McIntyre came in and grabbed a pair of assault rifles off the table, barely glancing at Elise. “Hey,” he grunted.

“Hey,” she said.

He moved most of the weapons onto a folding table he’d set up under a window and tossed a stack of paper onto the remaining space. It looked like at least two or three reams of printer paper.

“More names,” McIntyre said.

She grabbed the top sheet. “Missing people?”

“Yep. Got another email. The list just keeps growing.”

She swallowed around a hard lump in her throat, putting the page back down. “Anthony?”

“Still no mention of him. Not on the lists, and not with my contacts.”

Elise wasn’t sure if that was good news or not. It would have been one thing if he was dead—a bad thing, sure, but at least it would be
something
. Something to avenge. Something to grieve.

Leticia returned, dodging Dana and Deb as the two crashed through the doorway at the same time.
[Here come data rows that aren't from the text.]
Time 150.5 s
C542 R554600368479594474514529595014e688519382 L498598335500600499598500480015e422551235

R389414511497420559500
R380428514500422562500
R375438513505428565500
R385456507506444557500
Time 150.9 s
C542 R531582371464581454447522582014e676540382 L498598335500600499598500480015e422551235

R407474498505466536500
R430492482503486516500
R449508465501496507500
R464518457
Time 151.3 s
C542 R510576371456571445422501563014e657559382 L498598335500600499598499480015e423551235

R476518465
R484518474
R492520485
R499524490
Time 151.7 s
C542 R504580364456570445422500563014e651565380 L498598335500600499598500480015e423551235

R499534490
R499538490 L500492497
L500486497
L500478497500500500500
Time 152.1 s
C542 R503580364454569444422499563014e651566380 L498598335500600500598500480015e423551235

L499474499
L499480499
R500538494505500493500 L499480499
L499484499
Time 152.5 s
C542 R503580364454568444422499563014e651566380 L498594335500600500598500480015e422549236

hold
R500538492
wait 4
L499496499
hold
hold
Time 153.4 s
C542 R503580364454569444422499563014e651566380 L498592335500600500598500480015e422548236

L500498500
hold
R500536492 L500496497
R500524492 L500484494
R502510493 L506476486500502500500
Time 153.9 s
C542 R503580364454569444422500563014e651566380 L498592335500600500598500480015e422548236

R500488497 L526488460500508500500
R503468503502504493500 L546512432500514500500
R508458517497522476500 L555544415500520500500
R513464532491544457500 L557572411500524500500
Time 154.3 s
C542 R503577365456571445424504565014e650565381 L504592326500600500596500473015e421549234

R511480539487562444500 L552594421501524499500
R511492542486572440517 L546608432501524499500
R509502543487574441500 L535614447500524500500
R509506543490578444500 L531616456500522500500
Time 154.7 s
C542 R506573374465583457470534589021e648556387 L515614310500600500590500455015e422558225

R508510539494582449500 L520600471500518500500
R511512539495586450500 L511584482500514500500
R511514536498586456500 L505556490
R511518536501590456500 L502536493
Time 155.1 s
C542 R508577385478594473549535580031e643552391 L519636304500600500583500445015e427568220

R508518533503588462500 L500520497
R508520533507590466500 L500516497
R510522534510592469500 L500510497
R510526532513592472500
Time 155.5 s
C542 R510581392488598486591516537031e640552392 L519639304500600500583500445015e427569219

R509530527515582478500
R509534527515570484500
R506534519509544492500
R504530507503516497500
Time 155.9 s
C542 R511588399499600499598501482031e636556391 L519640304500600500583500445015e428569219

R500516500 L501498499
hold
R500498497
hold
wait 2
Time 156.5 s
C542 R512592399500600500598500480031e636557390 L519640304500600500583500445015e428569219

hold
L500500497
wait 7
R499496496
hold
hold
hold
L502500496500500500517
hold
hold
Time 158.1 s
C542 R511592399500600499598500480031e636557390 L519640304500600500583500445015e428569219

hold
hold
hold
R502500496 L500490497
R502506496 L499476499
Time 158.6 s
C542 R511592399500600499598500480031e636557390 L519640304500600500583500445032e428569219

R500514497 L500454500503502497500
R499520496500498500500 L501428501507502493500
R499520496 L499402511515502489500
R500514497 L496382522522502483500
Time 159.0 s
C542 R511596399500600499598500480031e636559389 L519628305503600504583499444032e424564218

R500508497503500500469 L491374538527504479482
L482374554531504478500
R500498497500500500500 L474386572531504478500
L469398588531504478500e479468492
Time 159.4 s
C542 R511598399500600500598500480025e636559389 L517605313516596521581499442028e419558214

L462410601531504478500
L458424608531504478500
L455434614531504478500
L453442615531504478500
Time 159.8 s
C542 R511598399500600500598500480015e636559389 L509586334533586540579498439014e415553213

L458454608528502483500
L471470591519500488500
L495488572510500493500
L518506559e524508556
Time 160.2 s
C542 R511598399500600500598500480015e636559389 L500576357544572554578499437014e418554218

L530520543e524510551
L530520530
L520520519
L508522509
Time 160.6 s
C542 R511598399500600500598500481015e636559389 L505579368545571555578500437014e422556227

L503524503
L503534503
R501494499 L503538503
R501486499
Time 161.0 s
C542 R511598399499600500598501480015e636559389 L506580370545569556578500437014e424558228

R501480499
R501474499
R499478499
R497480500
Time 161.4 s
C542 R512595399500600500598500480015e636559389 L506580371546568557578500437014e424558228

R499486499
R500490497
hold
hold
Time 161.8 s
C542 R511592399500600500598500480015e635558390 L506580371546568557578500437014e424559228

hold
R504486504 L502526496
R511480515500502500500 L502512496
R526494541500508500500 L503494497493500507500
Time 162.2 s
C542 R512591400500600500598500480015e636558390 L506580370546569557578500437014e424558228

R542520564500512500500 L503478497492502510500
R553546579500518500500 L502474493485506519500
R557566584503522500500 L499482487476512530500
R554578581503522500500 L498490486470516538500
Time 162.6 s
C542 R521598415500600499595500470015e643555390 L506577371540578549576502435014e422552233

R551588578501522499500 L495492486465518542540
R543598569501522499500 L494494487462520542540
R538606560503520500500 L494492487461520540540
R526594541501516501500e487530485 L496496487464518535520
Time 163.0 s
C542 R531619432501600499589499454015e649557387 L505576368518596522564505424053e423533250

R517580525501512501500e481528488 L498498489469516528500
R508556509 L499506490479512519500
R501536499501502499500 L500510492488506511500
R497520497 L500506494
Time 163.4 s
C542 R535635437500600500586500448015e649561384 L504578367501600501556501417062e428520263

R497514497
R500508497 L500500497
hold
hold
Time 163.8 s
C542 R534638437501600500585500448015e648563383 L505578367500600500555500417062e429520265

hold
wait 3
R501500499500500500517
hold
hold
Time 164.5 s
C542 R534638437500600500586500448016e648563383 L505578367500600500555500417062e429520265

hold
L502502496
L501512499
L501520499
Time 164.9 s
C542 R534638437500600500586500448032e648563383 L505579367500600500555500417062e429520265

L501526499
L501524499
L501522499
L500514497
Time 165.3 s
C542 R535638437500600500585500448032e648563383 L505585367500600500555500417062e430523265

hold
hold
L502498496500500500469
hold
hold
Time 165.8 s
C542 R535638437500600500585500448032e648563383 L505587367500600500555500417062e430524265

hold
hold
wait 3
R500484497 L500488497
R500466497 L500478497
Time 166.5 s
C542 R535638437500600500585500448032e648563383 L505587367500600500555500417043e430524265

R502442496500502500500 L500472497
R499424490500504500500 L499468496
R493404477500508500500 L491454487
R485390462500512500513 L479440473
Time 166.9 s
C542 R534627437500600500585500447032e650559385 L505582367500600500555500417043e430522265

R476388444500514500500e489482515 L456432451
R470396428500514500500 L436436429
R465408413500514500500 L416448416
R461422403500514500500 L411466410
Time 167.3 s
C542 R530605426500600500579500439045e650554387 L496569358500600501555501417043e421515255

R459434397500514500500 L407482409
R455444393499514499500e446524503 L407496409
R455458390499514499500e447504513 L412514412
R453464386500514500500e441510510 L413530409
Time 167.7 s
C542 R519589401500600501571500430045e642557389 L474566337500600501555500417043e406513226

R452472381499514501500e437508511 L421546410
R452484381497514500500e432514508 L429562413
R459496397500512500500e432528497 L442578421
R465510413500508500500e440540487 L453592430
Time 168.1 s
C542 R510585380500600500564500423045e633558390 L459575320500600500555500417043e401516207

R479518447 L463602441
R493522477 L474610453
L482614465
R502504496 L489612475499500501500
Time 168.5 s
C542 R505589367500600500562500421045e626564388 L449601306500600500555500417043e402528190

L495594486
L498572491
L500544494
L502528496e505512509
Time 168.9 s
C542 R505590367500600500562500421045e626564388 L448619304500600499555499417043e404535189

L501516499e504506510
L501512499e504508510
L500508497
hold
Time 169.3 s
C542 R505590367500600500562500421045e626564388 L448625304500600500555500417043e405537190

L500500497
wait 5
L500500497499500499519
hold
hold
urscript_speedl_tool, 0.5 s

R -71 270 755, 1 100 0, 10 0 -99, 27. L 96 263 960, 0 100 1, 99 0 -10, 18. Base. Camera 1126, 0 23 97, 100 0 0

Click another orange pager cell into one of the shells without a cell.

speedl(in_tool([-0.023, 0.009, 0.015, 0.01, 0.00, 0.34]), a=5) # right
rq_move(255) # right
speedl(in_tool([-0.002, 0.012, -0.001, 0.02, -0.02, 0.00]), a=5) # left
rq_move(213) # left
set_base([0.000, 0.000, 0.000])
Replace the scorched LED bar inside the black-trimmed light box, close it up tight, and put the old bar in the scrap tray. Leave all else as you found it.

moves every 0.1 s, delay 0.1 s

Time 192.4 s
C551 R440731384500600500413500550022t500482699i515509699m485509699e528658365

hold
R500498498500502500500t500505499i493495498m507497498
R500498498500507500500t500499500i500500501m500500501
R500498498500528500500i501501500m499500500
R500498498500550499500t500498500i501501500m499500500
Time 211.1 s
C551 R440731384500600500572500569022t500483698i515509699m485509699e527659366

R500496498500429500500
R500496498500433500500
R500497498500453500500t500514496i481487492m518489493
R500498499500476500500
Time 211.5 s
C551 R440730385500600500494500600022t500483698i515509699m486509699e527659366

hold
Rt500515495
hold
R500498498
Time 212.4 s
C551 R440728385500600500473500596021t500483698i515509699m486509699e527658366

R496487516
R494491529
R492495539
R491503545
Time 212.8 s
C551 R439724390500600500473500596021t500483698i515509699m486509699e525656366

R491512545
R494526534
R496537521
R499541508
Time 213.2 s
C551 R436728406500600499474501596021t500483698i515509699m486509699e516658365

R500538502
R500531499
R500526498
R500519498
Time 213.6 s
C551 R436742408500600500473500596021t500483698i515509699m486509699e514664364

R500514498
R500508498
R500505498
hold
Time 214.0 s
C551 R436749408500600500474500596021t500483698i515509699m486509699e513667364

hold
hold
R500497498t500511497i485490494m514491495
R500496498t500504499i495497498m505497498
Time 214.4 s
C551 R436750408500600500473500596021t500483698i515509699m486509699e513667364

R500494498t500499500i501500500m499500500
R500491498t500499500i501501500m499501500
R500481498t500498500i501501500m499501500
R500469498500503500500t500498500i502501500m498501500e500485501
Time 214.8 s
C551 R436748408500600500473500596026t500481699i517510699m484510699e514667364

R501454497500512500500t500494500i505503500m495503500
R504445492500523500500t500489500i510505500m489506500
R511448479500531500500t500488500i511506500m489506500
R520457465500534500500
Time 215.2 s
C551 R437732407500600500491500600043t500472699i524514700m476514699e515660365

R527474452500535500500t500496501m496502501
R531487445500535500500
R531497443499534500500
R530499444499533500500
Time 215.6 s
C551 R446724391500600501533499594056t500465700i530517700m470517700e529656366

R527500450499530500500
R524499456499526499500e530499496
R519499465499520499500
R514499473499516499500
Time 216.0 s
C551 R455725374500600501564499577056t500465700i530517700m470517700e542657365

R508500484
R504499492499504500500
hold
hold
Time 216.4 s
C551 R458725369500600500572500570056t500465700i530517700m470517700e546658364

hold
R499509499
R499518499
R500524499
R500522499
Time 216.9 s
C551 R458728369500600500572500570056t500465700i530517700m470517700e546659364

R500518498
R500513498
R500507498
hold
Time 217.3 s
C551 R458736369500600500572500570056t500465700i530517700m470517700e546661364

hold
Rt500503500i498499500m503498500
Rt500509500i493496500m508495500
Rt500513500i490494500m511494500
“If you don’t stop shrieking, girls, I am going to rip out your vocal chords and feed them to the crocodiles,” McIntyre said.


Daddy
.” Dana rolled her eyes. “There are no crocodiles in
France
.”

Elise took the Leffe from Leticia gratefully. The first two bottles were already uncapped.

“Sure there are,” McIntyre said. “French crocodiles are the worst, and they’re gonna eat you. So shut your mouths.” There was no real heat in his voice. He was too distracted by searching for another power cord for the laptop that he had brought in with him.

Elise sat cross-legged on the floor in front of the couch, glaring at another laptop’s monitor. She tuned out the activity behind her—two little girls fighting over a comb and box of rubber bands—and tossed back a swig of Leffe as she began scrolling through the names.

“I don’t understand,” Elise said, her voice quiet under the shrieks of arguing children. “How is it possible that these people have been going missing for years in such large numbers and nobody has noticed?”

McIntyre dragged a chair over to join her, plopping his girth down on the seat. Leticia had lost weight, but he’d bulked up, and not much of it muscle. His thighs draped over either side of the seat now. “People go missing all the time. A couple here, few more there. Easy not to notice.”

A small hand grabbed Elise’s hair and jerked. “Hey!” she snapped over her shoulder. “Gentle!”

“Sorry, Aunt Elise,” Dana said, sounding truly contrite. More sharply, she added, “Deb! Gentle with her hair!”

“I braid it,” Deb announced.

It felt like hyenas were attacking Elise’s skull, but if she could ignore the ache of the wound still carved into her chest, she could surely ignore a couple of kids playing with her hair.

She was going to need a lot more beer, though.